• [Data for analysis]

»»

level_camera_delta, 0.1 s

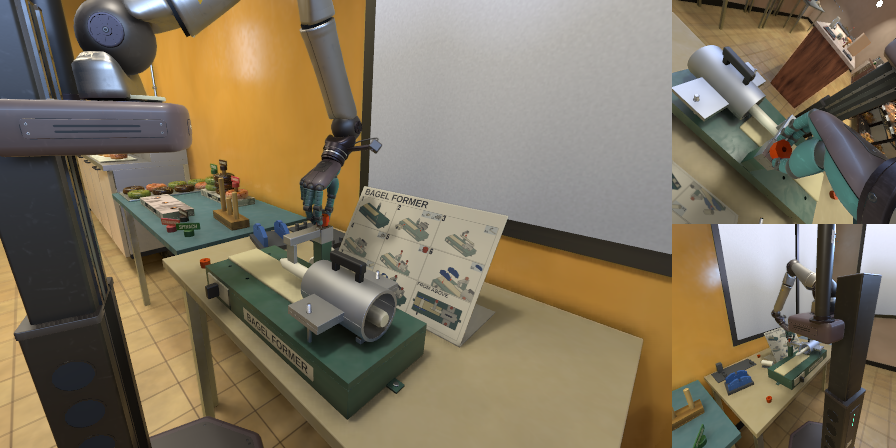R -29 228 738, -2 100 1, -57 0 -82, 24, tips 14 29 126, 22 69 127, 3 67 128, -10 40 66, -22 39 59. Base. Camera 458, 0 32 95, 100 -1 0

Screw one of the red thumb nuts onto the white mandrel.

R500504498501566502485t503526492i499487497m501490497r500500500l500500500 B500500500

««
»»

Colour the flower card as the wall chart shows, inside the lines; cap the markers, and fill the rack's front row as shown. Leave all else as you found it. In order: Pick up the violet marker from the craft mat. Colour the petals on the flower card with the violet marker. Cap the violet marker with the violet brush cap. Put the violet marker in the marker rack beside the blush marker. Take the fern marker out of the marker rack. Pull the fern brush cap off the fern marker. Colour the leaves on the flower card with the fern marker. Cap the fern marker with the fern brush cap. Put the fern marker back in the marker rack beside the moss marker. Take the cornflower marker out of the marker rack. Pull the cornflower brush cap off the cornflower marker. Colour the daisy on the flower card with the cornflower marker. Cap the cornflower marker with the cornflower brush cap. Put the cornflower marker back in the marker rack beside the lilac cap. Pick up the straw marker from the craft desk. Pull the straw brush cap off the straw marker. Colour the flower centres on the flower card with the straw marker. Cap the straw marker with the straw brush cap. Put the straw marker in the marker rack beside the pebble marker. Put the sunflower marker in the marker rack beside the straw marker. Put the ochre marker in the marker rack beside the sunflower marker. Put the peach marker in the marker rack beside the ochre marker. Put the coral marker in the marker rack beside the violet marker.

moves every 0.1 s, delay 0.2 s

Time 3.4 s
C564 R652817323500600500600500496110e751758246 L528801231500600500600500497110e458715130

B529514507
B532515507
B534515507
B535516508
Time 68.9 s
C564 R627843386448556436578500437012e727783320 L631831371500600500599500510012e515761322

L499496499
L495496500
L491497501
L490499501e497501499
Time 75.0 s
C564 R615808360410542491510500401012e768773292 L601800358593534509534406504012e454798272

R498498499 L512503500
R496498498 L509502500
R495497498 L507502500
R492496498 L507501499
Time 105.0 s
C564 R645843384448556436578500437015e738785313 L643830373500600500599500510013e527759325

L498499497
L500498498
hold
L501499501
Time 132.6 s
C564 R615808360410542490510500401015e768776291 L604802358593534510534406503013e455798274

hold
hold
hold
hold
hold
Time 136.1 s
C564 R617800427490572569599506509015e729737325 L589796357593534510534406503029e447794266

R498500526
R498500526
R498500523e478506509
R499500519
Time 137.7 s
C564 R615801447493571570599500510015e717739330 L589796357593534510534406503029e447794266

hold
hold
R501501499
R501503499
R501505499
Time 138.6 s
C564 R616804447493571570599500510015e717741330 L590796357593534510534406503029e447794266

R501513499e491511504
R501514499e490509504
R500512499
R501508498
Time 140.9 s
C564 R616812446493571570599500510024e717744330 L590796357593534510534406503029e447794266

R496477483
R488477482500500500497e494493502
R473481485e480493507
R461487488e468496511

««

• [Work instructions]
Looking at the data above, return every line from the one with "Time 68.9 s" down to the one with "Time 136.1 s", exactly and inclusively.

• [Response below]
Time 68.9 s
C564 R627843386448556436578500437012e727783320 L631831371500600500599500510012e515761322

L499496499
L495496500
L491497501
L490499501e497501499
Time 75.0 s
C564 R615808360410542491510500401012e768773292 L601800358593534509534406504012e454798272

R498498499 L512503500
R496498498 L509502500
R495497498 L507502500
R492496498 L507501499
Time 105.0 s
C564 R645843384448556436578500437015e738785313 L643830373500600500599500510013e527759325

L498499497
L500498498
hold
L501499501
Time 132.6 s
C564 R615808360410542490510500401015e768776291 L604802358593534510534406503013e455798274

hold
hold
hold
hold
hold
Time 136.1 s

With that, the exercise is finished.